The huge industrial stove was distinguishable, now covered by the hood that had fallen down on it.

A brick oven to the right had an open metal grate.

It had to be crazy hot in here when the fire was going to cook the pizzas, let alone when this blaze happened.

“Where was she found?” Kenna had to ask, rather than guess.

“She?”

Uh-oh. “The victim.” She tried to brush it off. “Force of habit. Most of my cases involve female clients or missing women and children.” He couldn’t blame her for that, could he? Besides, they didn’t know for sure if this really was the abusive mother of those two kids.

“In the brick oven they use to cook the pizzas.” Hernandez didn’t seem convinced. “Do you know who the victim is?”

They weren’t likely to identify her otherwise, given the destruction. There wouldn’t be any DNA left to collect. The only way to find out who it was would be for someone to confess.

“We can’t be certain.”

Jax said, “We don’t even know for sure if it’s connected. What else can you tell us otherwise?”

Hernandez folded his arms, tightening the sleeves of his uniform shirt over his shoulders.
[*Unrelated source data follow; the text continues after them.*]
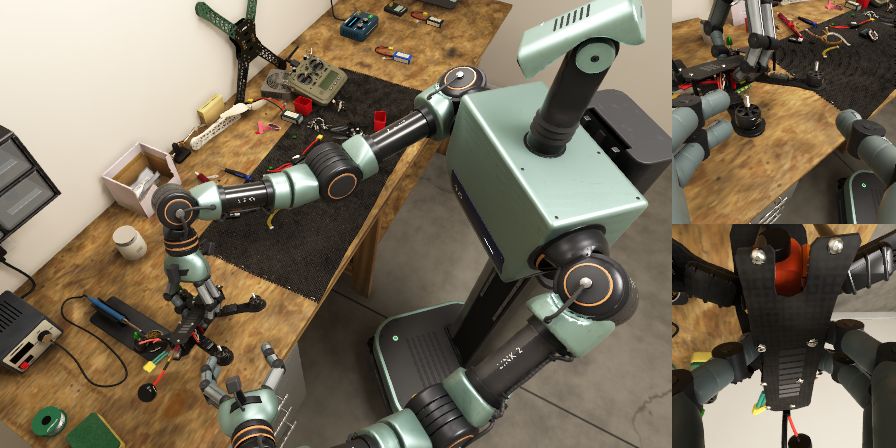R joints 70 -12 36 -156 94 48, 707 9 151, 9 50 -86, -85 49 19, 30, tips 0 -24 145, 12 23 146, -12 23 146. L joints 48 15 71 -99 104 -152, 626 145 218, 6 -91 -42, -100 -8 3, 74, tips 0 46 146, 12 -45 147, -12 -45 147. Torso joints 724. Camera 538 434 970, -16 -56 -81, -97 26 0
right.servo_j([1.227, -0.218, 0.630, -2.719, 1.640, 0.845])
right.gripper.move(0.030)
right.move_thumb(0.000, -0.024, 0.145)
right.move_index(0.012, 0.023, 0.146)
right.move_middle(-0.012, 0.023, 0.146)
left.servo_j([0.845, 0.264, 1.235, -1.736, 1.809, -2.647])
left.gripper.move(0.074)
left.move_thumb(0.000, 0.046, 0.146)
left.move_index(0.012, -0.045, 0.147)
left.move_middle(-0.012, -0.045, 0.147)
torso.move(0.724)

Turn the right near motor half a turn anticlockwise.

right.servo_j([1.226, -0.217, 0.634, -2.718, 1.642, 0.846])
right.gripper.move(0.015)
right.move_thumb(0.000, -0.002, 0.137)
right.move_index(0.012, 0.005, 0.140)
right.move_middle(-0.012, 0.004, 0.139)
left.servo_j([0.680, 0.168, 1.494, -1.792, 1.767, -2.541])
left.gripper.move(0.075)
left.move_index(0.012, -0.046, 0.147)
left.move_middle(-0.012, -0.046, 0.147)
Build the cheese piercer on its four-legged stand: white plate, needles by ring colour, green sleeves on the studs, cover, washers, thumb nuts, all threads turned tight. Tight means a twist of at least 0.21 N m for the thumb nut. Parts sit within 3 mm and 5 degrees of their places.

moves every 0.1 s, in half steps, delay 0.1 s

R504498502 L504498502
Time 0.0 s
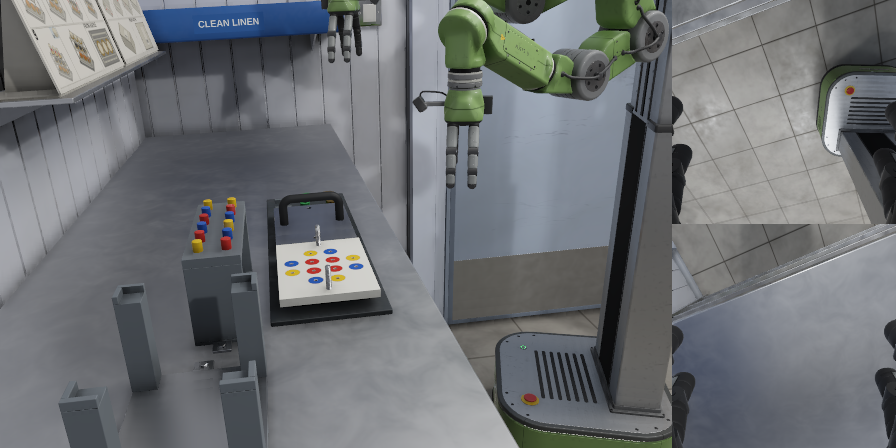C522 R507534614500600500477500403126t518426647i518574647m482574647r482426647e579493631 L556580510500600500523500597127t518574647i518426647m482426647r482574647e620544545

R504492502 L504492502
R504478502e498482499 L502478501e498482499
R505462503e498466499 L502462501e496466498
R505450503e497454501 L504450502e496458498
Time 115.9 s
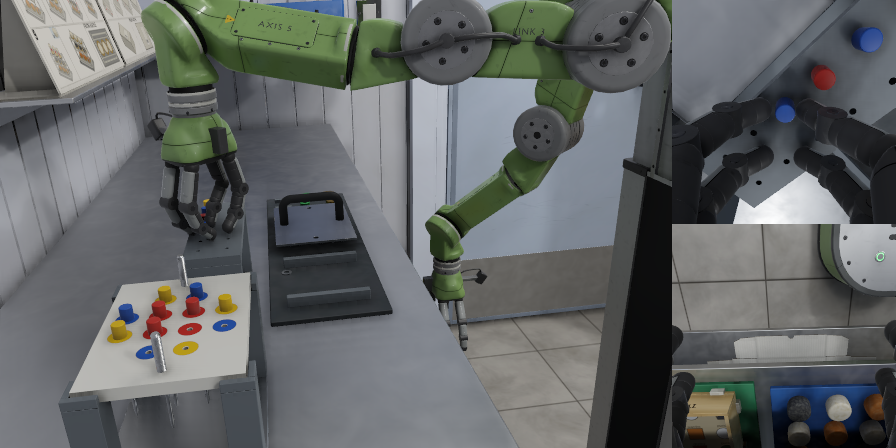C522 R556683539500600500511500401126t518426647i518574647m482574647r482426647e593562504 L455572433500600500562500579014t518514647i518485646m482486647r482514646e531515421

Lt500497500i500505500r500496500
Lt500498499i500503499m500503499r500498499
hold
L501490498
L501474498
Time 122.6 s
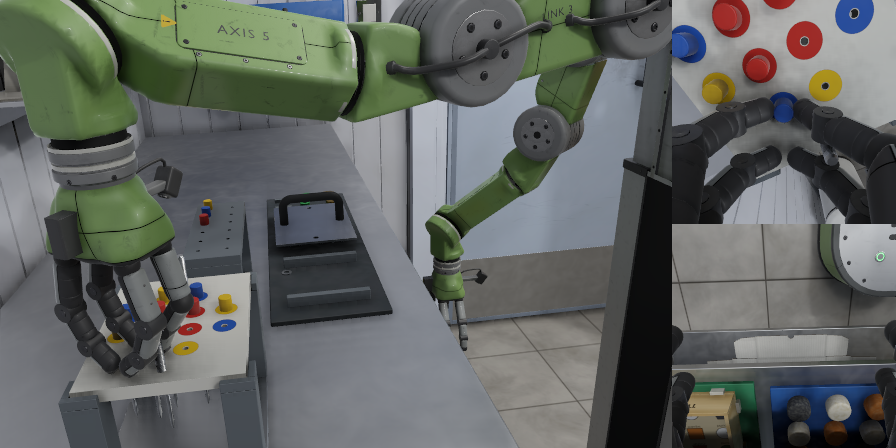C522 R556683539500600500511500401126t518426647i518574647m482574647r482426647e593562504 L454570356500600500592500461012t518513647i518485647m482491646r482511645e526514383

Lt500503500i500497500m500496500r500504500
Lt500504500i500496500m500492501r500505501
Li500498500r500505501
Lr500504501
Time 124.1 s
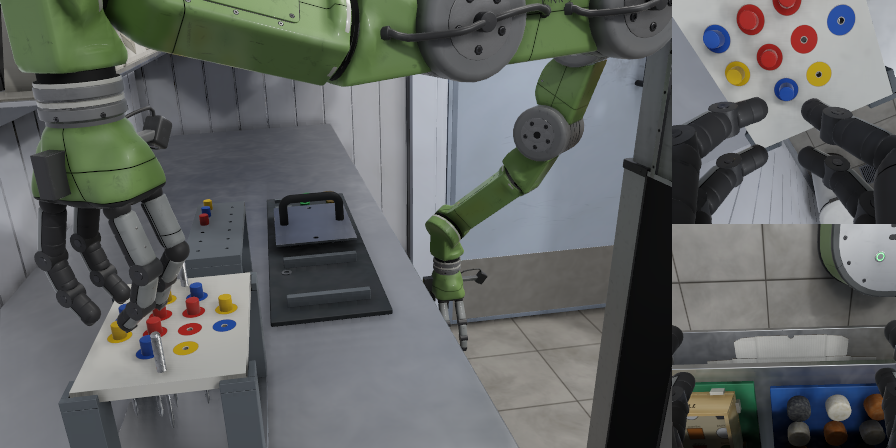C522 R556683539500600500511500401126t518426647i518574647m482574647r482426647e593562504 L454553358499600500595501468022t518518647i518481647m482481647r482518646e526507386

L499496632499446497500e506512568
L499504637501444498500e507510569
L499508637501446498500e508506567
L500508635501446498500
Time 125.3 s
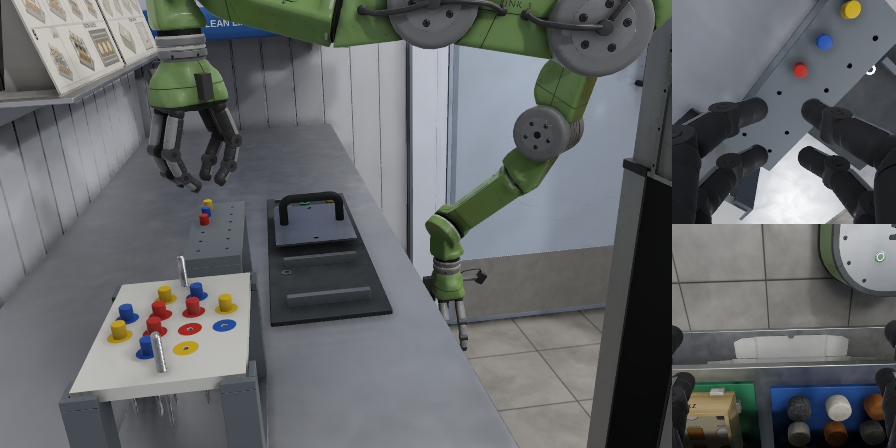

“The restaurant was about to declare bankruptcy and shut down. After this, they’ll be able to recoup their losses and get solvent again.

The fact someone chose this place to burn and dispose of a body actually did the owners a favor. ”

Kenna turned away, as if she suddenly needed to look at the room around her. She just needed some air.

The men she had met at that retirement home had taken a woman and disposed of her so thoroughly no one would ever know who she was, and they’d done it in such a way that would help out the owner of this place.

They probably thought they were like some kind of Robin Hood do-gooders, taking money from insurance companies and getting the little guy a payout they desperately needed.

She had to get Maizie digging into this to see if they’d done it before.